Pivot Airlines: W5 Exposes Company Funding Flight Caught With CocaineSheldon Poirier when he was approached outside a Dominican Republic courthouse in November (CTV W5)

It should be noted that there was an eighth passenger on the Pivot flight to Punta Cana – Khaled Rahime – who ended up flying back to Canada early.

While there were questions about his sudden departure days before the drug was discovered, the Edmonton resident told W5 he left because he ‘hated’ the Dominican Republic.

“I left early because I wanted to go. It had nothing to do with what was going to happen or had happened,” Rahime said. “Absolutely seemed suspicious but I guess, you know, I’m touched by an angel.

He claims he did not know who arranged or paid for the trip or anything about Trust Capital.

THE SMART RCMP

Nearly eight months after the bust – and days after W5 traveled to the Dominican Republic to investigate – the case against the crew and passengers was suddenly dropped for lack of evidence to proceed.

The crew and passengers returned to Canada in early December.

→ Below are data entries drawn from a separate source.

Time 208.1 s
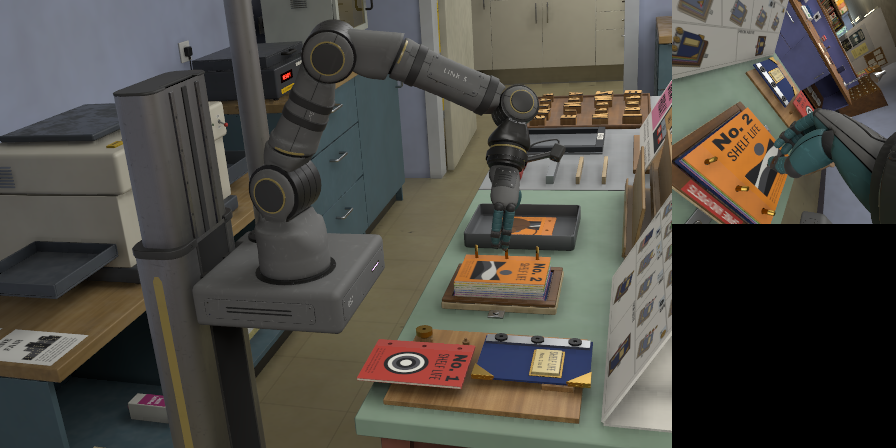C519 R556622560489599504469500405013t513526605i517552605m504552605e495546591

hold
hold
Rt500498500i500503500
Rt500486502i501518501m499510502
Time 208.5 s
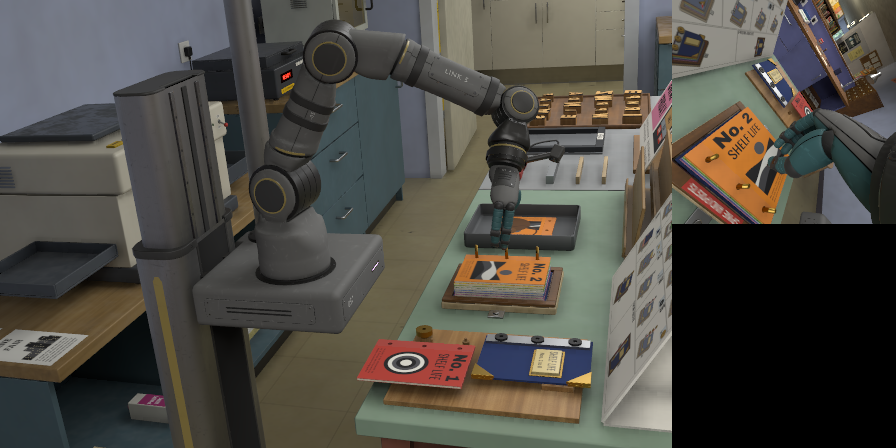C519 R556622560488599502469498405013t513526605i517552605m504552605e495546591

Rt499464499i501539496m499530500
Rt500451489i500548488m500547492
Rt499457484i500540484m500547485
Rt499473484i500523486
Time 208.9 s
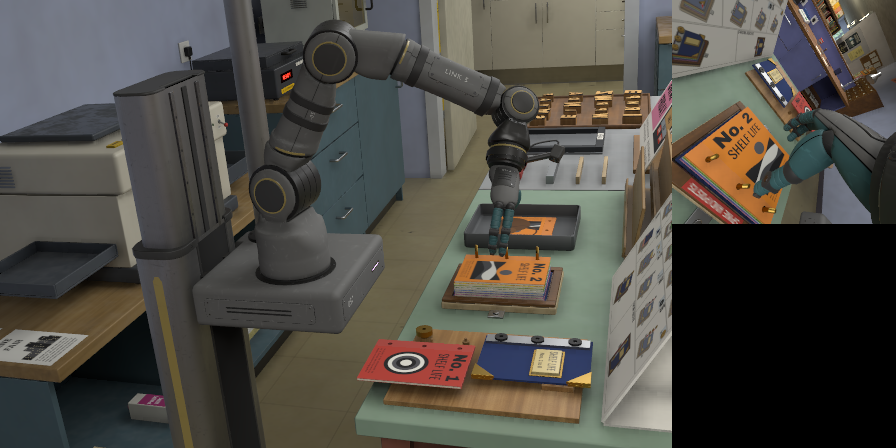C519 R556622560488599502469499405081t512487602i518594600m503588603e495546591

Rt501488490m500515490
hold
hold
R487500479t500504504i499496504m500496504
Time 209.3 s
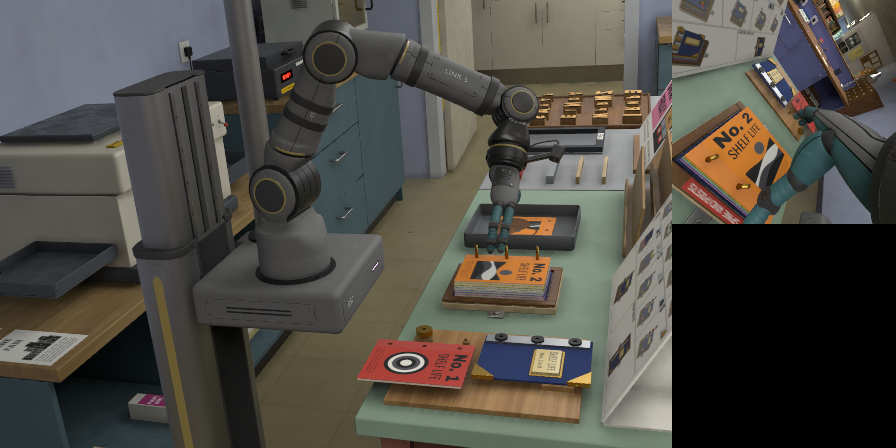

Pivot Airlines: W5 Exposes Company Funding Flight Caught With CocainePivot Airlines crew members (left to right) Alex Rozov, BK Dubey, Rob DiVenanzo and Aatif Safdar celebrate their return to Canada at Toronto Pearson International Airport in Mississauga, Ontario on December 1, 2022, after being trapped in the Dominican Republic for almost eight months. (Eric Szeto/CTV W5)

But several months before their return, Pivot Airlines had turned over all the information it had about Trust Capital and its suspicious activities to the RCMP.

“In the beginning… We gave [RCMP] all the information we had…including all two-way communications,” Pivot CEO Edmondson said. “We believe there was wire fraud. We believe there has been general fraud…we trust the RCMP. investigation. »

However, it is unclear what the RCMP has done since.

W5 asked the RCMP if they were investigating. The RCMP responded in a statement that “the RCMP does not confirm, deny or disclose information relating to ongoing investigations.”